The third question asks, "whether the averment of the citizenship of Thomas Ramsey & Co., the payees of the notes in the said second count, is sufficient to sustain the jurisdiction of this court under the provisions of the eleventh section of the judiciary act of 1789?

That section gives jurisdiction to the circuit courts of the United States, where "the suit is between a citizen of the state where the suit is brought, and a citizen of another state." This suit is brought in the circuit court for the state of Tennessee, by a citizen of Alabama, against a citizen of Tennessee. It comes, therefore, within the very words of the section, and is within the jurisdiction of the court, unless taken out of it by the exception.

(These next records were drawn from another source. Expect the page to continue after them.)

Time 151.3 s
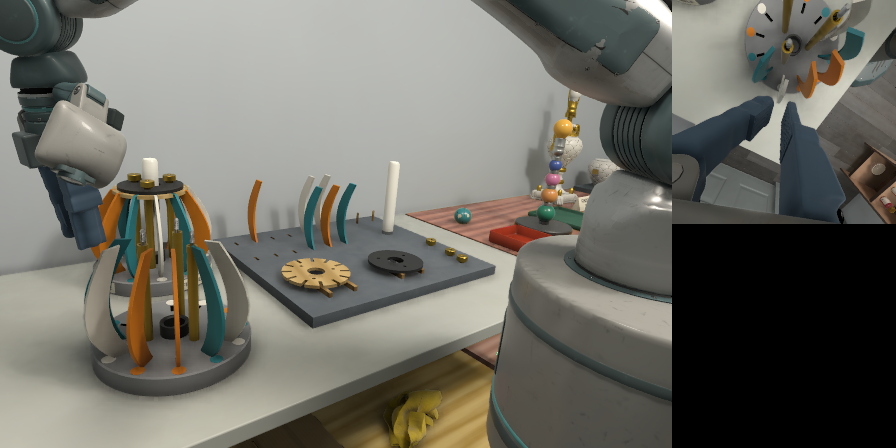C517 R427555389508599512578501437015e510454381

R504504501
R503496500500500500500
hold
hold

The words of the exception, so far as they apply to the case, are, "nor shall any district or circuit court have cognizance of any suit to recover the contents of any promissory note or other chose in action in favour of an assignee, unless a suit might have been prosecuted in such suit to recover the said contents if no assignment had been made."

When this note was assigned, the payees, as is averred in the second count, had become citizens of Alabama, and might, consequently, have prosecuted a suit to recover the contents of the said note in the circuit court of the United States for Tennessee, if no assignment had been made. The averment of the citizenship of Thomas Ramsey & Co. in the said second count, is therefore sufficient to sustain the jurisdiction of that court, under the provisions of the eleventh section of the judiciary act of 1789.

All which was ordered to be certified to the circuit court of the United States for the seventh circuit, and district of West Tennessee.